I see the way you look at me. And I know exactly what you're thinking.

I know I look like one, and I'm sorry, but trust me: I Am Not A Serial Killer. I have never intentionally killed so much as a rodent, unless you count the family of mice we trapped in my office a couple years ago. I am actually a pretty gentle man, as far as I know.

I've probably brought this upon myself. For a long time I didn't even know I was doing it, but now it's pretty clear, and there's nothing I can do about it.

White male, thirtyish, dark hair, glasses, average build, average height:
All true, but it's not like I can really help that stuff.

Doing things alone, including travel over long distances:
So I like to do stuff alone, sue me. It doesn't make me a Distant Loner, an AntiSocial Drifter, a Misanthropic Recluse.
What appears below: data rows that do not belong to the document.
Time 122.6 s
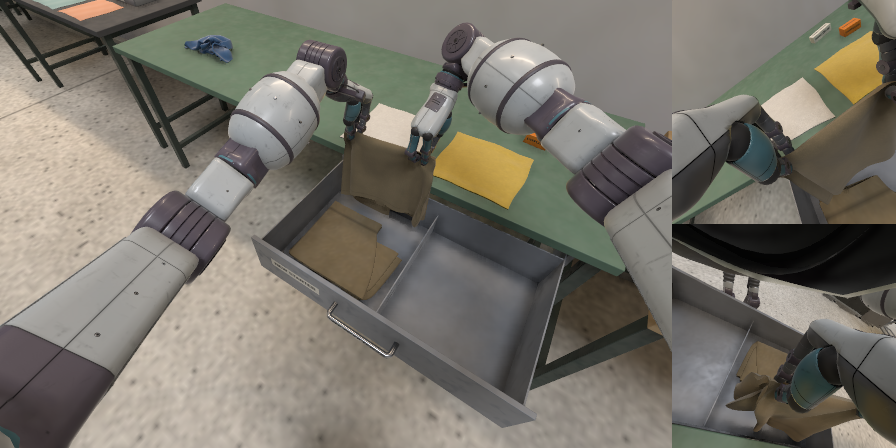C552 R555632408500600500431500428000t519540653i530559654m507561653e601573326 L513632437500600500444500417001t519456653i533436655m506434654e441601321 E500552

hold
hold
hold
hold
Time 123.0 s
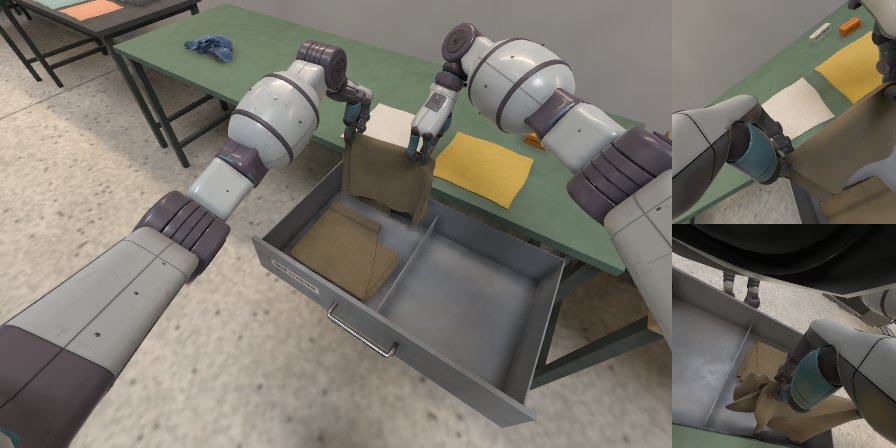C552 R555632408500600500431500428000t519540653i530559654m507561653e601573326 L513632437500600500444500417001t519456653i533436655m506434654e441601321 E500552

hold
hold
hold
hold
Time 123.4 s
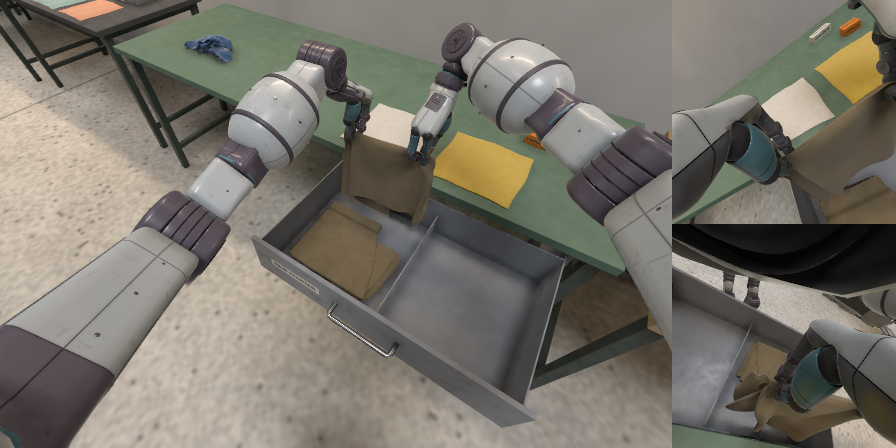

It makes me a Guy Who Likes Doing Stuff Alone.

Beard, dark jeans, gray sweatshirt, dark blue wool hat, nondescript clothes, no visible logos:
OK, personal choices, but I'm not getting a makeover just to look less... normal, fercryinoutloud.

I guess I could try to be more aware of my appearance, my surroundings -- try to fit in, try to look less suspicious.

Or maybe I'll just have to get used to it. Apparently, single men over 30 are not to be trusted.